One of the most terrifying episodes The X Files ever did was called "Folie à Deux."  In the opening scene, a man sees his boss not as a human but as a hideous-looking insectile alien who is, one by one, turning the workers in the company into undead zombies.

The worst part is that he's the only one who sees all of this.  Everyone else thinks everything is perfectly normal.

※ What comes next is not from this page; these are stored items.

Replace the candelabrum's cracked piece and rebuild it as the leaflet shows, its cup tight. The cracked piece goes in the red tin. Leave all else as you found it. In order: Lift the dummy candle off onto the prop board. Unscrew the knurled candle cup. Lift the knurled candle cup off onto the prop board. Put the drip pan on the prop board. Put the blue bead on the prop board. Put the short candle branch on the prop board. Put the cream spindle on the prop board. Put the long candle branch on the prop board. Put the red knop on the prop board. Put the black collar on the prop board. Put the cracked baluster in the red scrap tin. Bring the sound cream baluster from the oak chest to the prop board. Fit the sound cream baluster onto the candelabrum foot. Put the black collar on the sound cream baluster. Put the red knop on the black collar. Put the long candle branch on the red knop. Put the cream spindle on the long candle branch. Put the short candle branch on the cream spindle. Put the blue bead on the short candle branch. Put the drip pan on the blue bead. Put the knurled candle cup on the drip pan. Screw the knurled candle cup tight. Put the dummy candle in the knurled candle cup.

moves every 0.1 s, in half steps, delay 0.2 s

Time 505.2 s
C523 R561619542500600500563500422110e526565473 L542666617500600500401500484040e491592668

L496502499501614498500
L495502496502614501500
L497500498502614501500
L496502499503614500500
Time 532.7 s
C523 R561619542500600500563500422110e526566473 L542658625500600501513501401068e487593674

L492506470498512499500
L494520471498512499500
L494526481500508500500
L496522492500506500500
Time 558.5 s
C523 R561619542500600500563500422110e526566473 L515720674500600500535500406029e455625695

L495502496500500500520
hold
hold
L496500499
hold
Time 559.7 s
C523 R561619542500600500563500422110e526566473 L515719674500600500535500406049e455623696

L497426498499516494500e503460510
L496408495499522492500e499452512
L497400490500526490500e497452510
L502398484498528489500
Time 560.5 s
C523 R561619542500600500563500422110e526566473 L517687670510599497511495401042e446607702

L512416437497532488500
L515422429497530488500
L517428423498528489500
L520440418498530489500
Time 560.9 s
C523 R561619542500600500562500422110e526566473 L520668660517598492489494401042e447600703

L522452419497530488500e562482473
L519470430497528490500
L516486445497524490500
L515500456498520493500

The episode captures in appropriately ghastly fashion the horror of psychosis -- the absolute conviction that the awful things you're experiencing are real despite everyone's reassurance that they're not.  In the show, of course, they are real; it's the people who aren't seeing it who are delusional.  But when this sort of thing happens in the real world, it is one of the scariest things I can imagine.  As I made the point in my neuroscience classes, your brain is taking the information it receives from your sensory organs and trying to assemble a picture of reality from those inputs; if something goes wrong, and the brain puts that information together incorrectly, that flawed picture becomes your reality.  At that point, there is no reliable way to distinguish reality from hallucination.

I was, unfortunately, reminded of that episode when a friend and loyal reader of Skeptophilia sent me a link yesterday to a story in NBC News Online about a man with prosopometamorphopsia, a (thank heaven) rare disorder that causes the patient's perception of human faces to go awry.  When he looks at another person, he sees their face as grotesquely stretched, with deep grooves in the forehead and cheeks.

Computer-generated images of what the patient describes seeing [Image credit: Antônio Mello, Dartmouth University]

Weirdly, it doesn't happen when he looks at a drawing or a photograph; only actual faces trigger the shift.  A moving face -- someone talking, for example -- accentuates the distortion.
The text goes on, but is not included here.